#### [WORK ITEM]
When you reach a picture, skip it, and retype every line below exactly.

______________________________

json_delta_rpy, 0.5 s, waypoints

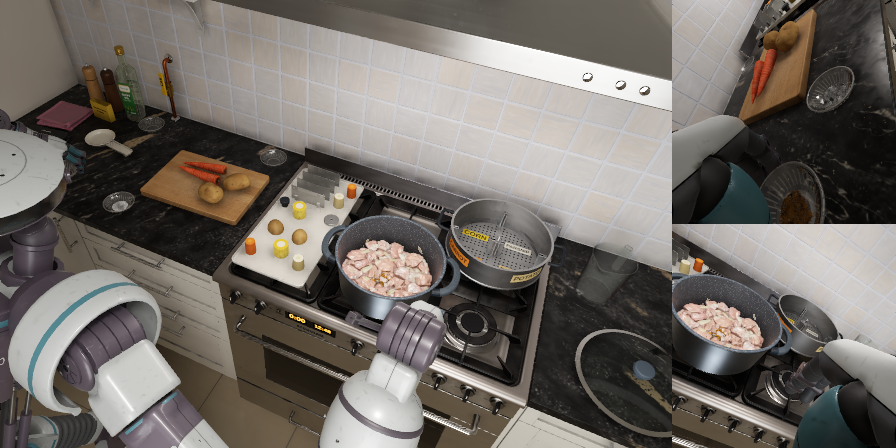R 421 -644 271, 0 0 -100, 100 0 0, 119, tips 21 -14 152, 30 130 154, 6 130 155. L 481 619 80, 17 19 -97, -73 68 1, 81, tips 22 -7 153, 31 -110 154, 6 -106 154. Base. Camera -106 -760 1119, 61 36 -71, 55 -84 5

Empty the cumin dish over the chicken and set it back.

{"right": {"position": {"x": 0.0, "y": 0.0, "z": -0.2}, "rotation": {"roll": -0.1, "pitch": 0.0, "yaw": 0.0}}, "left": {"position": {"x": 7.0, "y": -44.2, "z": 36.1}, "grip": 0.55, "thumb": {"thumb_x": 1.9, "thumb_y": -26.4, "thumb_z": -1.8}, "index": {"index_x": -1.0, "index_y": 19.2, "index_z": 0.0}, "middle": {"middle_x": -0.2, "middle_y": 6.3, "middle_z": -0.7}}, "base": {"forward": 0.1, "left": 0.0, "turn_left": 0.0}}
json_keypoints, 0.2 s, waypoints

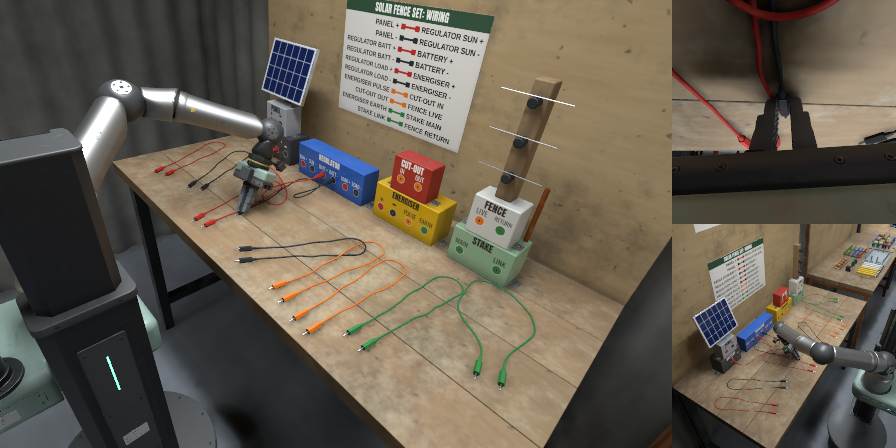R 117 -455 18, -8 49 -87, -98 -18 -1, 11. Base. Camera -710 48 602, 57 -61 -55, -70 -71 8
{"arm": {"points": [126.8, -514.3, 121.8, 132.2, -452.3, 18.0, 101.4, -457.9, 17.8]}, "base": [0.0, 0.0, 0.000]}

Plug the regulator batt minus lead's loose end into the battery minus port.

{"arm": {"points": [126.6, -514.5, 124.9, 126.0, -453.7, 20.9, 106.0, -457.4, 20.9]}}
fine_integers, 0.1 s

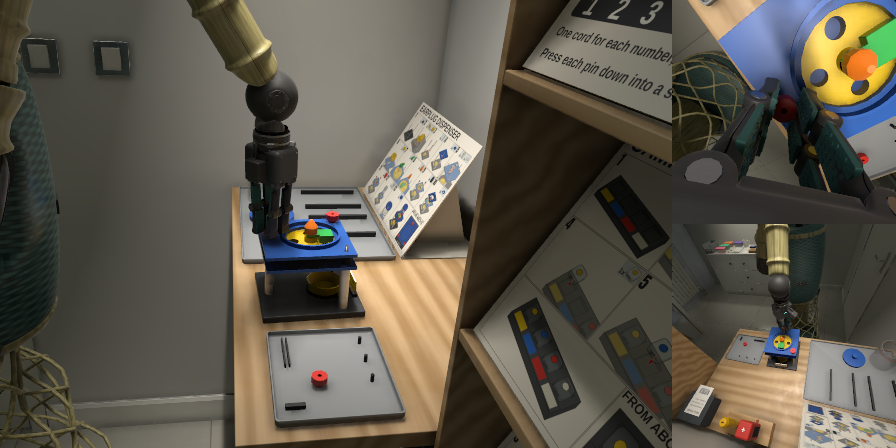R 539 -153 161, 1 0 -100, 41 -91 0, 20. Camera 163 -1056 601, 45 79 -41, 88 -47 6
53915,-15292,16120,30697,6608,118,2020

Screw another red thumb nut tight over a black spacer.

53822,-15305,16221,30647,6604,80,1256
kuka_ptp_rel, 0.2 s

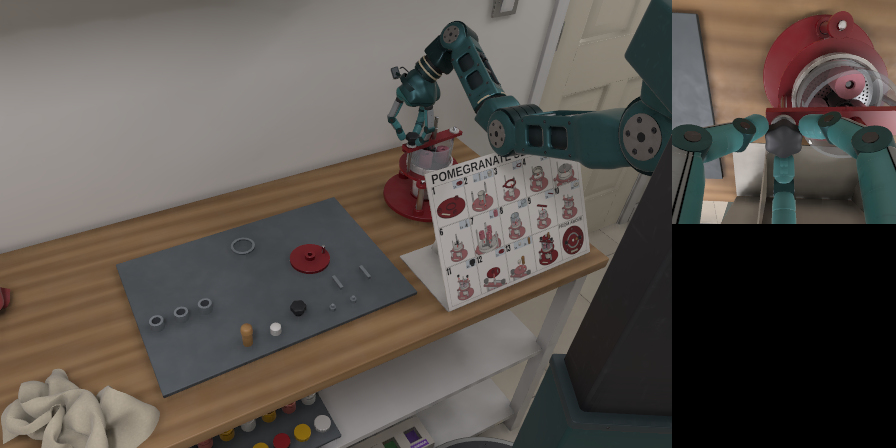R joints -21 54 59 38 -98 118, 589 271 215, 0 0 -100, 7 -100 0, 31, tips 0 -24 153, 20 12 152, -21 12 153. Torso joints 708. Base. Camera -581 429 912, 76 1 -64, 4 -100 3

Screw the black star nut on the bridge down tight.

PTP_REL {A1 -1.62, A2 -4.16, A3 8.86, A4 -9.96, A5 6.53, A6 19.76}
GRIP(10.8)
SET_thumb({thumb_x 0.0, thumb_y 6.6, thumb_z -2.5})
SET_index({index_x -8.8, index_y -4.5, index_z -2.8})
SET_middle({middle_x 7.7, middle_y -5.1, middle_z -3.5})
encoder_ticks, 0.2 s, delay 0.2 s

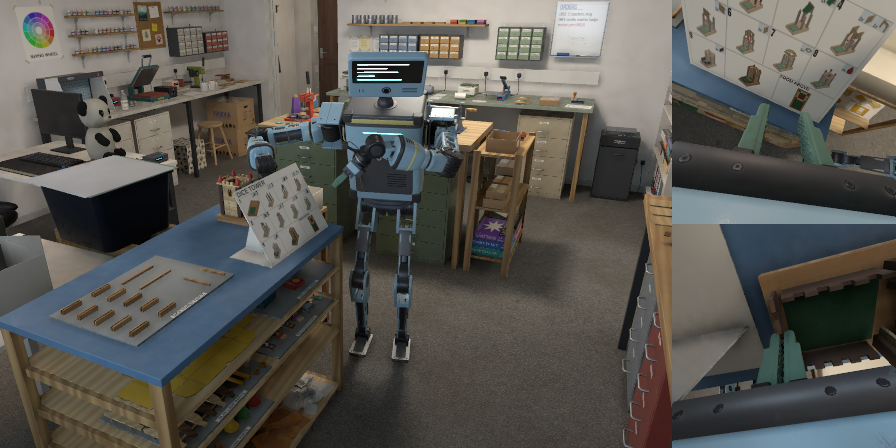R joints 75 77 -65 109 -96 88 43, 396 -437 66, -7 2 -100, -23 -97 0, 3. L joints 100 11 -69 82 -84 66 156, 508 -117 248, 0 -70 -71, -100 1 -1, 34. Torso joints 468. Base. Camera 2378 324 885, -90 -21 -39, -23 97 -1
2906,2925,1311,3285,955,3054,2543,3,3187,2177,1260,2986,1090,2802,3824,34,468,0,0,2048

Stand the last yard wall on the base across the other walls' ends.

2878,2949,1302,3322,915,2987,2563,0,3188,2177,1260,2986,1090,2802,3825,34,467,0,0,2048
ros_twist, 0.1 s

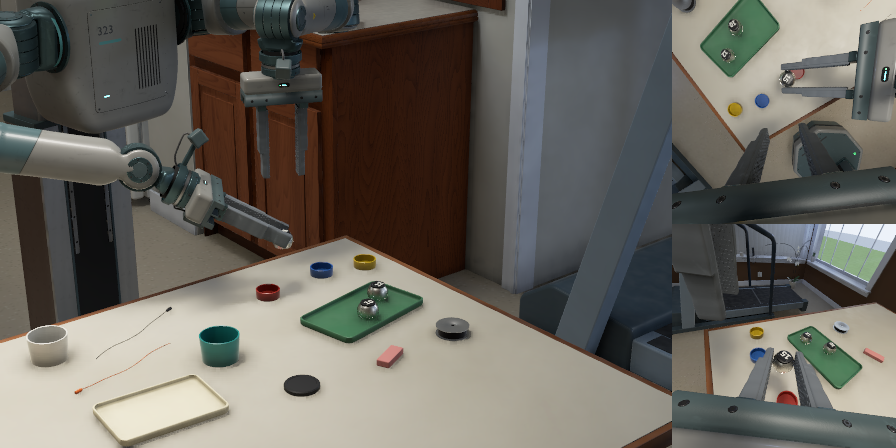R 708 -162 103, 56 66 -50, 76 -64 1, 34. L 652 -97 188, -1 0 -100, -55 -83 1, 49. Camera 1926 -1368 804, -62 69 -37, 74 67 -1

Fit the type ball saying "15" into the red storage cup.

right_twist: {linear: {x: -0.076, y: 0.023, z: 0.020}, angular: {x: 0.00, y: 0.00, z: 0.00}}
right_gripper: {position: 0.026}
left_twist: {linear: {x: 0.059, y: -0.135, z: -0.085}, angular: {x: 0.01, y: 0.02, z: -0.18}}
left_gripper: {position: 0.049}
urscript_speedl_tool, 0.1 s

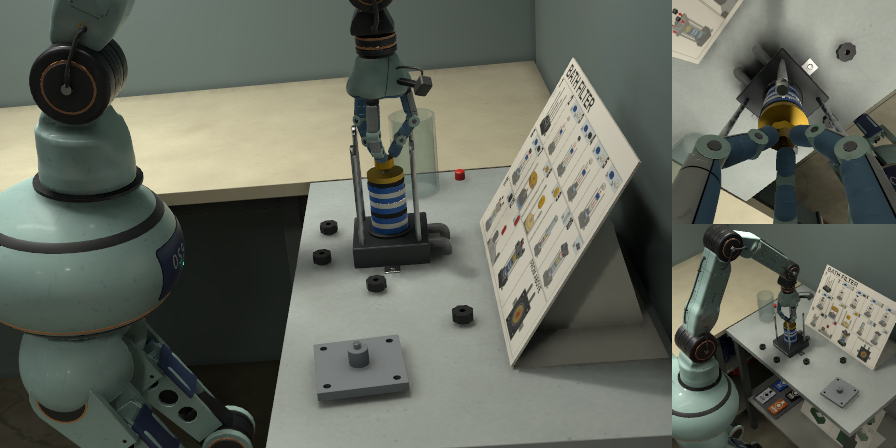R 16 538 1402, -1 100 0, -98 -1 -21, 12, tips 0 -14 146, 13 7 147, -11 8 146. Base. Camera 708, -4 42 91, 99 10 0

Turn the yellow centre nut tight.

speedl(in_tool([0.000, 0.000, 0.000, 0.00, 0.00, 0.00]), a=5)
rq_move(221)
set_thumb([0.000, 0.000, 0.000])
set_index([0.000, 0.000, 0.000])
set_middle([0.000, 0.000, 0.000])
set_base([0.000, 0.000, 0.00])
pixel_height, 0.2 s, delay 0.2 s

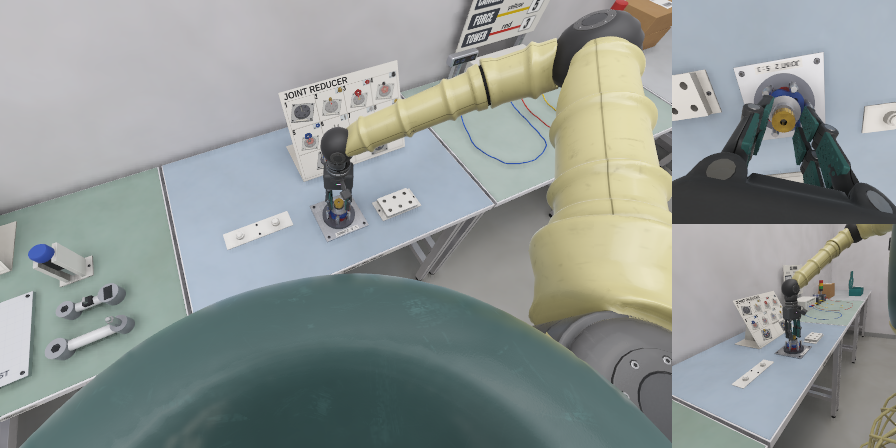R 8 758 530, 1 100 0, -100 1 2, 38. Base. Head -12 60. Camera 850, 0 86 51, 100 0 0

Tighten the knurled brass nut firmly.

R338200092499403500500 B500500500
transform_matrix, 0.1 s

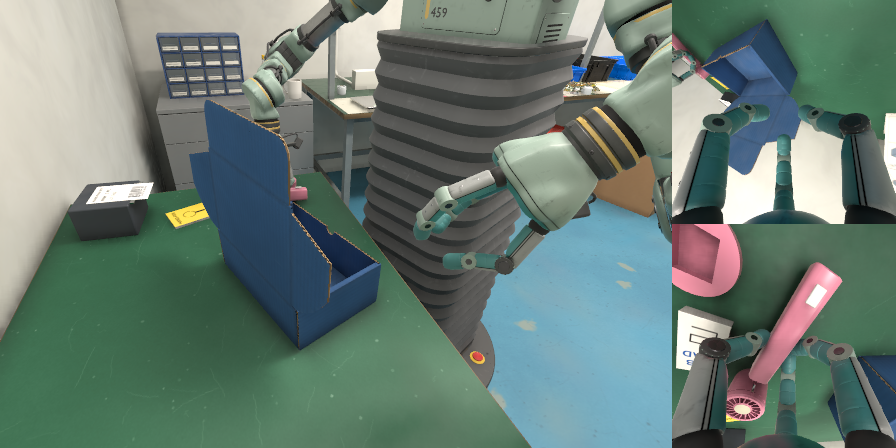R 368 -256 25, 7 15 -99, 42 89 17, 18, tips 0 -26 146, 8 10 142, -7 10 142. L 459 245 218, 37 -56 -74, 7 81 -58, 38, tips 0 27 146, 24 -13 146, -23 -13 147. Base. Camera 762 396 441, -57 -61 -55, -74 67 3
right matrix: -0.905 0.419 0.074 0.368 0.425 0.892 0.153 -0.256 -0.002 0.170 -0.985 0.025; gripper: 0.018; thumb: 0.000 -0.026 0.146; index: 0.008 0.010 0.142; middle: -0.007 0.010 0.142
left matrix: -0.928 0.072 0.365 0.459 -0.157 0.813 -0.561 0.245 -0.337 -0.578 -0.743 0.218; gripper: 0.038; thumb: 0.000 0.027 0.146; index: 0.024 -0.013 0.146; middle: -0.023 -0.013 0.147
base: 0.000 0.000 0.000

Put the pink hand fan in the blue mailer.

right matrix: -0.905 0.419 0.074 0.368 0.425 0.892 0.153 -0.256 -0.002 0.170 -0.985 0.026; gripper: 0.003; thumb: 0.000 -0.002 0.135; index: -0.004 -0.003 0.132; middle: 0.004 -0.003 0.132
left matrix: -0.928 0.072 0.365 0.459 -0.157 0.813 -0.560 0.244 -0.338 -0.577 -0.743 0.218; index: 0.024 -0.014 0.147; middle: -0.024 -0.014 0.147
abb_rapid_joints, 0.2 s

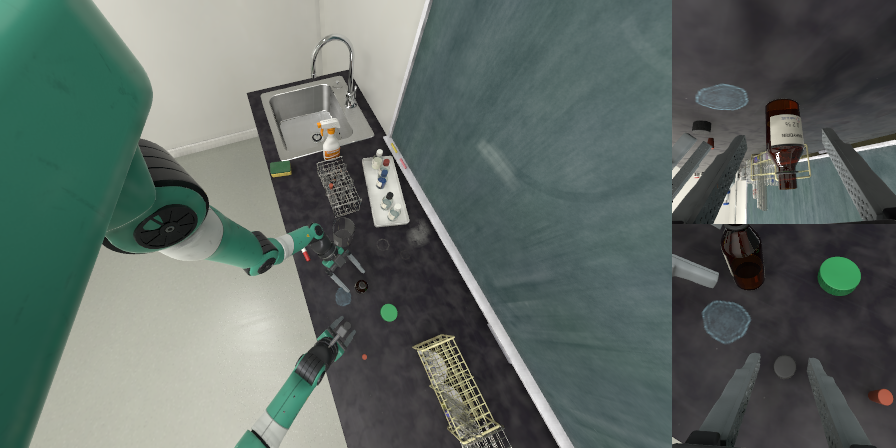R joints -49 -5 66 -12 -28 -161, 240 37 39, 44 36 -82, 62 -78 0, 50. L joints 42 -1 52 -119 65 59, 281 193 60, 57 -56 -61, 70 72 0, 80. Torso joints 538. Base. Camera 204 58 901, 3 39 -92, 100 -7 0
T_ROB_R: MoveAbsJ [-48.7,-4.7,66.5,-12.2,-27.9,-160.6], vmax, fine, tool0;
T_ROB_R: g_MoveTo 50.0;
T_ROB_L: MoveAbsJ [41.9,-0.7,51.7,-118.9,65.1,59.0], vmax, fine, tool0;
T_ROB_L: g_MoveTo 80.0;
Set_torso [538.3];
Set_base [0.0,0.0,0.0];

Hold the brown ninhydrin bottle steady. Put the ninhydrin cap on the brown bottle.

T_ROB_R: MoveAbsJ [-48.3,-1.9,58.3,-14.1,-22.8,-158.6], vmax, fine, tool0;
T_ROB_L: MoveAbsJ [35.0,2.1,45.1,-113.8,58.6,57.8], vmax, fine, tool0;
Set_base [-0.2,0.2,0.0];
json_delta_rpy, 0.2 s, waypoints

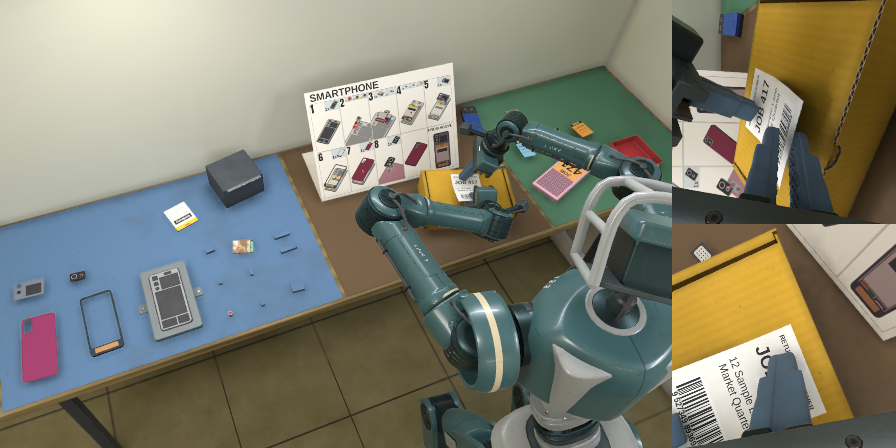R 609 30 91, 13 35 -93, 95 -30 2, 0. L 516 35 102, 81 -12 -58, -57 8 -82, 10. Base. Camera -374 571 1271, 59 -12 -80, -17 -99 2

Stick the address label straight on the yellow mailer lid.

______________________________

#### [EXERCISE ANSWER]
json_delta_rpy, 0.5 s, waypoints

R 421 -644 271, 0 0 -100, 100 0 0, 119, tips 21 -14 152, 30 130 154, 6 130 155. L 481 619 80, 17 19 -97, -73 68 1, 81, tips 22 -7 153, 31 -110 154, 6 -106 154. Base. Camera -106 -760 1119, 61 36 -71, 55 -84 5

Empty the cumin dish over the chicken and set it back.

{"right": {"position": {"x": 0.0, "y": 0.0, "z": -0.2}, "rotation": {"roll": -0.1, "pitch": 0.0, "yaw": 0.0}}, "left": {"position": {"x": 7.0, "y": -44.2, "z": 36.1}, "grip": 0.55, "thumb": {"thumb_x": 1.9, "thumb_y": -26.4, "thumb_z": -1.8}, "index": {"index_x": -1.0, "index_y": 19.2, "index_z": 0.0}, "middle": {"middle_x": -0.2, "middle_y": 6.3, "middle_z": -0.7}}, "base": {"forward": 0.1, "left": 0.0, "turn_left": 0.0}}
json_keypoints, 0.2 s, waypoints

R 117 -455 18, -8 49 -87, -98 -18 -1, 11. Base. Camera -710 48 602, 57 -61 -55, -70 -71 8
{"arm": {"points": [126.8, -514.3, 121.8, 132.2, -452.3, 18.0, 101.4, -457.9, 17.8]}, "base": [0.0, 0.0, 0.000]}

Plug the regulator batt minus lead's loose end into the battery minus port.

{"arm": {"points": [126.6, -514.5, 124.9, 126.0, -453.7, 20.9, 106.0, -457.4, 20.9]}}
fine_integers, 0.1 s

R 539 -153 161, 1 0 -100, 41 -91 0, 20. Camera 163 -1056 601, 45 79 -41, 88 -47 6
53915,-15292,16120,30697,6608,118,2020

Screw another red thumb nut tight over a black spacer.

53822,-15305,16221,30647,6604,80,1256
kuka_ptp_rel, 0.2 s

R joints -21 54 59 38 -98 118, 589 271 215, 0 0 -100, 7 -100 0, 31, tips 0 -24 153, 20 12 152, -21 12 153. Torso joints 708. Base. Camera -581 429 912, 76 1 -64, 4 -100 3

Screw the black star nut on the bridge down tight.

PTP_REL {A1 -1.62, A2 -4.16, A3 8.86, A4 -9.96, A5 6.53, A6 19.76}
GRIP(10.8)
SET_thumb({thumb_x 0.0, thumb_y 6.6, thumb_z -2.5})
SET_index({index_x -8.8, index_y -4.5, index_z -2.8})
SET_middle({middle_x 7.7, middle_y -5.1, middle_z -3.5})
encoder_ticks, 0.2 s, delay 0.2 s

R joints 75 77 -65 109 -96 88 43, 396 -437 66, -7 2 -100, -23 -97 0, 3. L joints 100 11 -69 82 -84 66 156, 508 -117 248, 0 -70 -71, -100 1 -1, 34. Torso joints 468. Base. Camera 2378 324 885, -90 -21 -39, -23 97 -1
2906,2925,1311,3285,955,3054,2543,3,3187,2177,1260,2986,1090,2802,3824,34,468,0,0,2048

Stand the last yard wall on the base across the other walls' ends.

2878,2949,1302,3322,915,2987,2563,0,3188,2177,1260,2986,1090,2802,3825,34,467,0,0,2048
ros_twist, 0.1 s

R 708 -162 103, 56 66 -50, 76 -64 1, 34. L 652 -97 188, -1 0 -100, -55 -83 1, 49. Camera 1926 -1368 804, -62 69 -37, 74 67 -1

Fit the type ball saying "15" into the red storage cup.

right_twist: {linear: {x: -0.076, y: 0.023, z: 0.020}, angular: {x: 0.00, y: 0.00, z: 0.00}}
right_gripper: {position: 0.026}
left_twist: {linear: {x: 0.059, y: -0.135, z: -0.085}, angular: {x: 0.01, y: 0.02, z: -0.18}}
left_gripper: {position: 0.049}
urscript_speedl_tool, 0.1 s

R 16 538 1402, -1 100 0, -98 -1 -21, 12, tips 0 -14 146, 13 7 147, -11 8 146. Base. Camera 708, -4 42 91, 99 10 0

Turn the yellow centre nut tight.

speedl(in_tool([0.000, 0.000, 0.000, 0.00, 0.00, 0.00]), a=5)
rq_move(221)
set_thumb([0.000, 0.000, 0.000])
set_index([0.000, 0.000, 0.000])
set_middle([0.000, 0.000, 0.000])
set_base([0.000, 0.000, 0.00])
pixel_height, 0.2 s, delay 0.2 s

R 8 758 530, 1 100 0, -100 1 2, 38. Base. Head -12 60. Camera 850, 0 86 51, 100 0 0

Tighten the knurled brass nut firmly.

R338200092499403500500 B500500500
transform_matrix, 0.1 s

R 368 -256 25, 7 15 -99, 42 89 17, 18, tips 0 -26 146, 8 10 142, -7 10 142. L 459 245 218, 37 -56 -74, 7 81 -58, 38, tips 0 27 146, 24 -13 146, -23 -13 147. Base. Camera 762 396 441, -57 -61 -55, -74 67 3
right matrix: -0.905 0.419 0.074 0.368 0.425 0.892 0.153 -0.256 -0.002 0.170 -0.985 0.025; gripper: 0.018; thumb: 0.000 -0.026 0.146; index: 0.008 0.010 0.142; middle: -0.007 0.010 0.142
left matrix: -0.928 0.072 0.365 0.459 -0.157 0.813 -0.561 0.245 -0.337 -0.578 -0.743 0.218; gripper: 0.038; thumb: 0.000 0.027 0.146; index: 0.024 -0.013 0.146; middle: -0.023 -0.013 0.147
base: 0.000 0.000 0.000

Put the pink hand fan in the blue mailer.

right matrix: -0.905 0.419 0.074 0.368 0.425 0.892 0.153 -0.256 -0.002 0.170 -0.985 0.026; gripper: 0.003; thumb: 0.000 -0.002 0.135; index: -0.004 -0.003 0.132; middle: 0.004 -0.003 0.132
left matrix: -0.928 0.072 0.365 0.459 -0.157 0.813 -0.560 0.244 -0.338 -0.577 -0.743 0.218; index: 0.024 -0.014 0.147; middle: -0.024 -0.014 0.147
abb_rapid_joints, 0.2 s

R joints -49 -5 66 -12 -28 -161, 240 37 39, 44 36 -82, 62 -78 0, 50. L joints 42 -1 52 -119 65 59, 281 193 60, 57 -56 -61, 70 72 0, 80. Torso joints 538. Base. Camera 204 58 901, 3 39 -92, 100 -7 0
T_ROB_R: MoveAbsJ [-48.7,-4.7,66.5,-12.2,-27.9,-160.6], vmax, fine, tool0;
T_ROB_R: g_MoveTo 50.0;
T_ROB_L: MoveAbsJ [41.9,-0.7,51.7,-118.9,65.1,59.0], vmax, fine, tool0;
T_ROB_L: g_MoveTo 80.0;
Set_torso [538.3];
Set_base [0.0,0.0,0.0];

Hold the brown ninhydrin bottle steady. Put the ninhydrin cap on the brown bottle.

T_ROB_R: MoveAbsJ [-48.3,-1.9,58.3,-14.1,-22.8,-158.6], vmax, fine, tool0;
T_ROB_L: MoveAbsJ [35.0,2.1,45.1,-113.8,58.6,57.8], vmax, fine, tool0;
Set_base [-0.2,0.2,0.0];
json_delta_rpy, 0.2 s, waypoints

R 609 30 91, 13 35 -93, 95 -30 2, 0. L 516 35 102, 81 -12 -58, -57 8 -82, 10. Base. Camera -374 571 1271, 59 -12 -80, -17 -99 2

Stick the address label straight on the yellow mailer lid.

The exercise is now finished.